The Mudcat Café TM
Thread #7684   Message #47312
Posted By: Steve Parkes
30-Nov-98 - 07:51 AM
Thread Name: Origins: Christmas Day in the Cookhouse
Subject: RE: Christmas Day in the Cookhouse
Found it! Here's the full text:

'Twas Christmas day in the cookhouse, and the place was neat and tidy.
The soldiers were eating their hot-cross buns - I'm a liar, that was Good Friday!
In the oven a turkey was sizzling and to make it look posh, I suppose,
They fetched the battallon baraber, to shingle its parson's nose!

Potatoes were cooked in their jackets, and carrots in pants - how unique!
A sheep's head was cooked with the eyes in - it had to see them through the week!
At one o'clock "dinner up" sounded; the sight made an old soldier blush:
They were dishing out Guinness for nothing, and fifteen got killed in the crush!

A jazz band played in the mess-room, a fine lot of messers, it's true,
We told them to go and play Ludo, and they all answered "Fishcakes to you!"
In came the old sergeant-major, he'd walked all the way from his billet;
His chest was turned out, his toes were turned in, with his head back in case he'd spill it.

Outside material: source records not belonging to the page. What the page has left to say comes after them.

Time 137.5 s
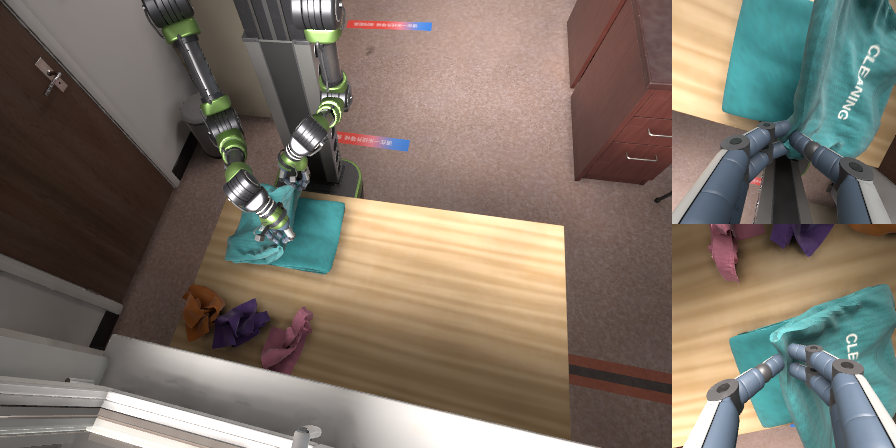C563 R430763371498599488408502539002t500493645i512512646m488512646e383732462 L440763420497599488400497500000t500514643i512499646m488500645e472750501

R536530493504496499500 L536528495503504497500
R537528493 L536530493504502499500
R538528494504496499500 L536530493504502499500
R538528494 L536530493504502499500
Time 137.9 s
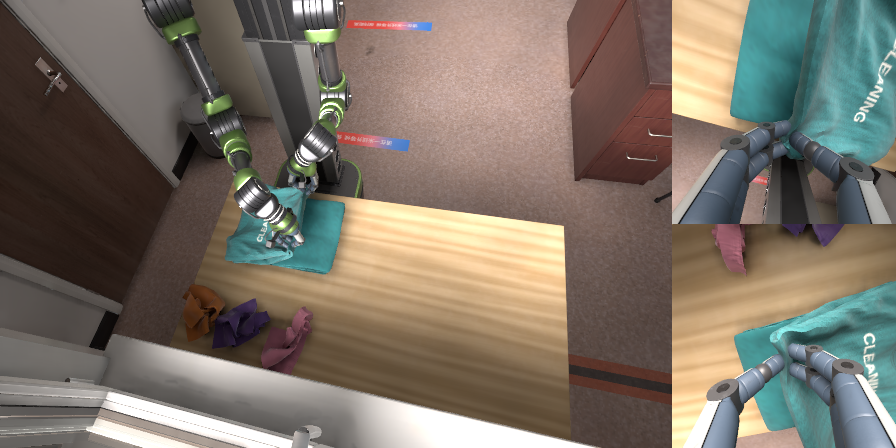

He wished all the troops "merry Christmas!", including the orderly man;
Some said, "Good old sergeant-major!", and other said "San fairy-ann".
Then up spoke one ancient warrior, his whiskers a nest for the sparrows -
The old man had first joined the army when the soldiers had used bows and arrows -

His grey eyes were flashing with anger, as he threw down his pudding and cursed:
"You dare to wish me 'merry Christmas'? You just hear my story first.
Ten years ago, as the crow flies, I came here with my darling bride,
It was springtime in the Rockies, so it must be the same outside.

We asked for some Christmas dinner; you gave us pease pudding and pork.
My poor wife went to the infirmary with a pain in her Belle of New York.
You're the man who stopped bacon from shrinking by making the cook fry in Lux,
And you wound up the cuckoo-clock backwards, so now it goes 'oo' 'fore it cucks!

So thank you and bless you and b - low you; you just take these curses from me:
May your wife give you nothing for dinner, and then warm it up for your tea;
Whatever you eat , may it always repeat, be it soup, fish, entree or horse-doovers;
May bluebottles and flies descend from the skies and use your bald head for manouevres;

May the patent expire on your evening dress shoes, may your Marcel waives all come uncurled,
May your flannel shirt shrink up the back of your neck and expose your deceit to the world!
And now that I've told you my story, I'll walk by myself to the gate.
And as for your old Christmas pudden, stick that - on the next fellow's plate!"t

It's in a book called The Book of Comic and Dramatic Monologues, compiled & edited by Michael Marshall & published by Elm Tree Books / Hamish Hamilton, London, England - ISBN 0-241-10738-5 or 0-241-10670-2.